European stocks climbed this week, as the Italian Senate approved austerity measures, easing concern the country would need a bailout, and US consumer confidence rose this month more than economists had predicted.
The benchmark STOXX Europe 600 Index gained 0.5 percent to 240.98 this week on optimism a new government led by former EU commissioner for competition Mario Monti would take charge in Italy. The STOXX 600 will rally 14 percent to 275 through the end of next year as earnings growth supports valuations and “extreme pessimism” abates, according to Barclays PLC.
“Concerns about Europe’s debt crisis seem to be easing as Italy and Greece take measures to address ongoing issues and draw a line under the situation,” said Manoj Ladwa, a senior trader at ETX Capital in London.
In Italy, the Senate voted 156 to 12 to pass the package of measures promised to the EU in a bid to boost growth and cut Italy’s debt of 1.9 trillion euros (US$2.6 trillion), the world’s fourth biggest. Opposition lawmakers did not take part in the vote, allowing the bill to pass.
The Senate brought forward the ballot after Italian Prime Minister Silvio Berlusconi lost his parliamentary majority this week, leading bond yields to surge to euro-era records. Italy’s debt exceeds that of Greece, Spain, Portugal and Ireland combined.

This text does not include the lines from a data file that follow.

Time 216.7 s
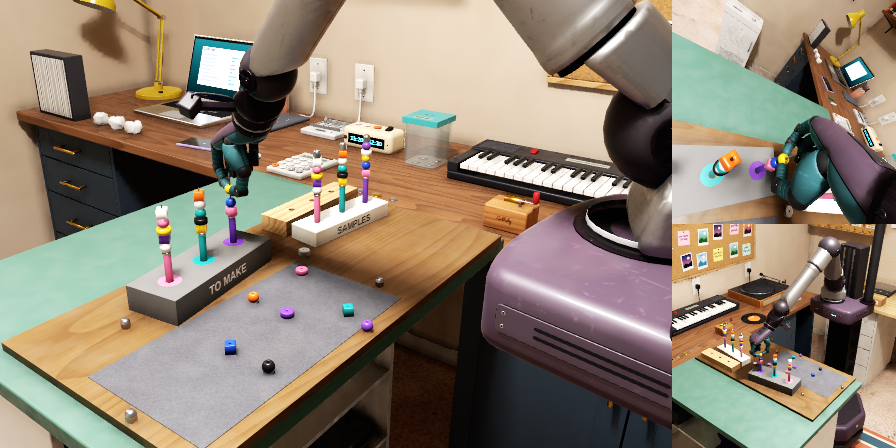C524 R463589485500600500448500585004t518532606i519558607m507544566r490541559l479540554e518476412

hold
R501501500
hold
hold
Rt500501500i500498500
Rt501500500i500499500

Unlike those nations, it has systemic importance as the world’s third-largest bond market and the eighth-biggest economy.
In the US, the Thomson Reuters/University of Michigan preliminary index of consumer sentiment for this month rose to 64.2 from a final reading of 60.9 last month.
“Consumer confidence is improving, indicating a dislocation between consumers’ retail confidence and consumers’ financial and political system confidence,” said Daniel Weston, a portfolio adviser at Schroeder Equities GmbH in Munich.
National benchmark indices climbed in 10 of the 18 Western European markets. France’s CAC 40 gained 2.8 percent, the UK’s FTSE 100 Index rose 0.3 percent and Germany’s DAX jumped 1.5 percent.